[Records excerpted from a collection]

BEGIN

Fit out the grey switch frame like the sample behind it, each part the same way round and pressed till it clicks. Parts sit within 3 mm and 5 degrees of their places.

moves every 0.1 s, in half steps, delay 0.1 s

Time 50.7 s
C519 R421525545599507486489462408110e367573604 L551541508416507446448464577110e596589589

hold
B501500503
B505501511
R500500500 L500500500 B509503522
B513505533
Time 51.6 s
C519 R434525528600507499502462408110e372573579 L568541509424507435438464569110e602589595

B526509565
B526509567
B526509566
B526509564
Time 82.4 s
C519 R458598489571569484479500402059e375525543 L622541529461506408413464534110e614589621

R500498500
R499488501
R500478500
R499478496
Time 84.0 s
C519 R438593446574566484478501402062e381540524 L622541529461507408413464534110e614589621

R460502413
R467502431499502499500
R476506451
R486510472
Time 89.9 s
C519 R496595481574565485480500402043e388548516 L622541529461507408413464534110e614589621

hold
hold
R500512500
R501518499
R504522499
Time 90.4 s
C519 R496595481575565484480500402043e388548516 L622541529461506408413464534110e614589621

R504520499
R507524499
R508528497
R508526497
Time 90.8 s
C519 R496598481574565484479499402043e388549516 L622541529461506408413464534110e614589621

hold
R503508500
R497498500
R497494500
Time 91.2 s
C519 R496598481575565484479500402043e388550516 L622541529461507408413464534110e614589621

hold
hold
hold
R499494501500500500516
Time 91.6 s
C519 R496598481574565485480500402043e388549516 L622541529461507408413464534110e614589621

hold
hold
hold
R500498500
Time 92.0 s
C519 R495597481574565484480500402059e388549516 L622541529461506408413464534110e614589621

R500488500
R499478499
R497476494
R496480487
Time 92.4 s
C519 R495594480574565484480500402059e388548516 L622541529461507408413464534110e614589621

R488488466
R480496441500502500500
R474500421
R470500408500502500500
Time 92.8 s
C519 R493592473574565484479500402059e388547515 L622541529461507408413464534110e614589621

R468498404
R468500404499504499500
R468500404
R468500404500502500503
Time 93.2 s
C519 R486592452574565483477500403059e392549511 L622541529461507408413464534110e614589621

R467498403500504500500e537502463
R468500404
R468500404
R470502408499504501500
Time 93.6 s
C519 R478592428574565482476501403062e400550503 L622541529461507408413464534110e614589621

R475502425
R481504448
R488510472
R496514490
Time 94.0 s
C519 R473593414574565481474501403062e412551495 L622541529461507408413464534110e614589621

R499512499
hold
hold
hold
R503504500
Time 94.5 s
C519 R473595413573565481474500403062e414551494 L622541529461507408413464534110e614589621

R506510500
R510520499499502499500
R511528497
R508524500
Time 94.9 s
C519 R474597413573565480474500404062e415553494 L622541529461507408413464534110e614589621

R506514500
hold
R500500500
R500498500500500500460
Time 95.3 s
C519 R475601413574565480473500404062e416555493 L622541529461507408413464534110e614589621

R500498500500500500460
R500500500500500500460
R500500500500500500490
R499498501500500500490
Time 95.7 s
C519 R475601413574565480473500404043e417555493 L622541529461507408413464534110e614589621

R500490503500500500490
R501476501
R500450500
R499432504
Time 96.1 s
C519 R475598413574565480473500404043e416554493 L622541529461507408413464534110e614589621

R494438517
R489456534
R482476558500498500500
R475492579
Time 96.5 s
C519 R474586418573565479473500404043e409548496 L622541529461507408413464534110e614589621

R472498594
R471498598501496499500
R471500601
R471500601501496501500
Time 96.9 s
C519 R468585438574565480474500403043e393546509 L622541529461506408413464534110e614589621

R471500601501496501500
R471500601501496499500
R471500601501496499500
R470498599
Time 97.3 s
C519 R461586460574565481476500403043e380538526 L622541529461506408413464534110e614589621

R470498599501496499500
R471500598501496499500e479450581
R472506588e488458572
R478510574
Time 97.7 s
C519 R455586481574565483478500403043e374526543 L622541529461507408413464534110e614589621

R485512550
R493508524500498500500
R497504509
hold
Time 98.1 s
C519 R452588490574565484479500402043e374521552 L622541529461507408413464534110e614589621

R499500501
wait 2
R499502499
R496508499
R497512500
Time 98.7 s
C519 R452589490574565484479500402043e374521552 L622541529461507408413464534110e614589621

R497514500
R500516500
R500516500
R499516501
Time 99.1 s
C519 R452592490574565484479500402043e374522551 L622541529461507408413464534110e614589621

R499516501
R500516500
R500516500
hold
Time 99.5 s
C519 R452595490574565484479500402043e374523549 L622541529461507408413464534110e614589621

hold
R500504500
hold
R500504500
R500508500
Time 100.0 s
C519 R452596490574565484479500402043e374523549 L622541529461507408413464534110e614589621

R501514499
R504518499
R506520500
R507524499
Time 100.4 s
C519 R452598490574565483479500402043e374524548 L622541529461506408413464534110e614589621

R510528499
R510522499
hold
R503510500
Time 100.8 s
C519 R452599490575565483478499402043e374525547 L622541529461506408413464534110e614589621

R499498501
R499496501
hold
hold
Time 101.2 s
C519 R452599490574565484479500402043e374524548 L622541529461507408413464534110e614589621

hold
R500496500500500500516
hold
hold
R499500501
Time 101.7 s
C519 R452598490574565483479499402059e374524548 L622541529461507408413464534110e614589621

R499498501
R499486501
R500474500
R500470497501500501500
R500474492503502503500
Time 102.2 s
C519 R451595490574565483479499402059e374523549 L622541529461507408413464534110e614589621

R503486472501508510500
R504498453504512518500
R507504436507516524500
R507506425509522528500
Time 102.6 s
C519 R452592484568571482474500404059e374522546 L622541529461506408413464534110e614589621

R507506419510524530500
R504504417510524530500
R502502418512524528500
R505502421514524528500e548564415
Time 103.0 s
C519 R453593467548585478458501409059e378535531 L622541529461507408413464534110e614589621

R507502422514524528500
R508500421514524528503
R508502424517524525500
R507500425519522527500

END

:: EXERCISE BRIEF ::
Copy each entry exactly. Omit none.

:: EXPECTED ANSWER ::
Fit out the grey switch frame like the sample behind it, each part the same way round and pressed till it clicks. Parts sit within 3 mm and 5 degrees of their places.

moves every 0.1 s, in half steps, delay 0.1 s

Time 50.7 s
C519 R421525545599507486489462408110e367573604 L551541508416507446448464577110e596589589

hold
B501500503
B505501511
R500500500 L500500500 B509503522
B513505533
Time 51.6 s
C519 R434525528600507499502462408110e372573579 L568541509424507435438464569110e602589595

B526509565
B526509567
B526509566
B526509564
Time 82.4 s
C519 R458598489571569484479500402059e375525543 L622541529461506408413464534110e614589621

R500498500
R499488501
R500478500
R499478496
Time 84.0 s
C519 R438593446574566484478501402062e381540524 L622541529461507408413464534110e614589621

R460502413
R467502431499502499500
R476506451
R486510472
Time 89.9 s
C519 R496595481574565485480500402043e388548516 L622541529461507408413464534110e614589621

hold
hold
R500512500
R501518499
R504522499
Time 90.4 s
C519 R496595481575565484480500402043e388548516 L622541529461506408413464534110e614589621

R504520499
R507524499
R508528497
R508526497
Time 90.8 s
C519 R496598481574565484479499402043e388549516 L622541529461506408413464534110e614589621

hold
R503508500
R497498500
R497494500
Time 91.2 s
C519 R496598481575565484479500402043e388550516 L622541529461507408413464534110e614589621

hold
hold
hold
R499494501500500500516
Time 91.6 s
C519 R496598481574565485480500402043e388549516 L622541529461507408413464534110e614589621

hold
hold
hold
R500498500
Time 92.0 s
C519 R495597481574565484480500402059e388549516 L622541529461506408413464534110e614589621

R500488500
R499478499
R497476494
R496480487
Time 92.4 s
C519 R495594480574565484480500402059e388548516 L622541529461507408413464534110e614589621

R488488466
R480496441500502500500
R474500421
R470500408500502500500
Time 92.8 s
C519 R493592473574565484479500402059e388547515 L622541529461507408413464534110e614589621

R468498404
R468500404499504499500
R468500404
R468500404500502500503
Time 93.2 s
C519 R486592452574565483477500403059e392549511 L622541529461507408413464534110e614589621

R467498403500504500500e537502463
R468500404
R468500404
R470502408499504501500
Time 93.6 s
C519 R478592428574565482476501403062e400550503 L622541529461507408413464534110e614589621

R475502425
R481504448
R488510472
R496514490
Time 94.0 s
C519 R473593414574565481474501403062e412551495 L622541529461507408413464534110e614589621

R499512499
hold
hold
hold
R503504500
Time 94.5 s
C519 R473595413573565481474500403062e414551494 L622541529461507408413464534110e614589621

R506510500
R510520499499502499500
R511528497
R508524500
Time 94.9 s
C519 R474597413573565480474500404062e415553494 L622541529461507408413464534110e614589621

R506514500
hold
R500500500
R500498500500500500460
Time 95.3 s
C519 R475601413574565480473500404062e416555493 L622541529461507408413464534110e614589621

R500498500500500500460
R500500500500500500460
R500500500500500500490
R499498501500500500490
Time 95.7 s
C519 R475601413574565480473500404043e417555493 L622541529461507408413464534110e614589621

R500490503500500500490
R501476501
R500450500
R499432504
Time 96.1 s
C519 R475598413574565480473500404043e416554493 L622541529461507408413464534110e614589621

R494438517
R489456534
R482476558500498500500
R475492579
Time 96.5 s
C519 R474586418573565479473500404043e409548496 L622541529461507408413464534110e614589621

R472498594
R471498598501496499500
R471500601
R471500601501496501500
Time 96.9 s
C519 R468585438574565480474500403043e393546509 L622541529461506408413464534110e614589621

R471500601501496501500
R471500601501496499500
R471500601501496499500
R470498599
Time 97.3 s
C519 R461586460574565481476500403043e380538526 L622541529461506408413464534110e614589621

R470498599501496499500
R471500598501496499500e479450581
R472506588e488458572
R478510574
Time 97.7 s
C519 R455586481574565483478500403043e374526543 L622541529461507408413464534110e614589621

R485512550
R493508524500498500500
R497504509
hold
Time 98.1 s
C519 R452588490574565484479500402043e374521552 L622541529461507408413464534110e614589621

R499500501
wait 2
R499502499
R496508499
R497512500
Time 98.7 s
C519 R452589490574565484479500402043e374521552 L622541529461507408413464534110e614589621

R497514500
R500516500
R500516500
R499516501
Time 99.1 s
C519 R452592490574565484479500402043e374522551 L622541529461507408413464534110e614589621

R499516501
R500516500
R500516500
hold
Time 99.5 s
C519 R452595490574565484479500402043e374523549 L622541529461507408413464534110e614589621

hold
R500504500
hold
R500504500
R500508500
Time 100.0 s
C519 R452596490574565484479500402043e374523549 L622541529461507408413464534110e614589621

R501514499
R504518499
R506520500
R507524499
Time 100.4 s
C519 R452598490574565483479500402043e374524548 L622541529461506408413464534110e614589621

R510528499
R510522499
hold
R503510500
Time 100.8 s
C519 R452599490575565483478499402043e374525547 L622541529461506408413464534110e614589621

R499498501
R499496501
hold
hold
Time 101.2 s
C519 R452599490574565484479500402043e374524548 L622541529461507408413464534110e614589621

hold
R500496500500500500516
hold
hold
R499500501
Time 101.7 s
C519 R452598490574565483479499402059e374524548 L622541529461507408413464534110e614589621

R499498501
R499486501
R500474500
R500470497501500501500
R500474492503502503500
Time 102.2 s
C519 R451595490574565483479499402059e374523549 L622541529461507408413464534110e614589621

R503486472501508510500
R504498453504512518500
R507504436507516524500
R507506425509522528500
Time 102.6 s
C519 R452592484568571482474500404059e374522546 L622541529461506408413464534110e614589621

R507506419510524530500
R504504417510524530500
R502502418512524528500
R505502421514524528500e548564415
Time 103.0 s
C519 R453593467548585478458501409059e378535531 L622541529461507408413464534110e614589621

R507502422514524528500
R508500421514524528503
R508502424517524525500
R507500425519522527500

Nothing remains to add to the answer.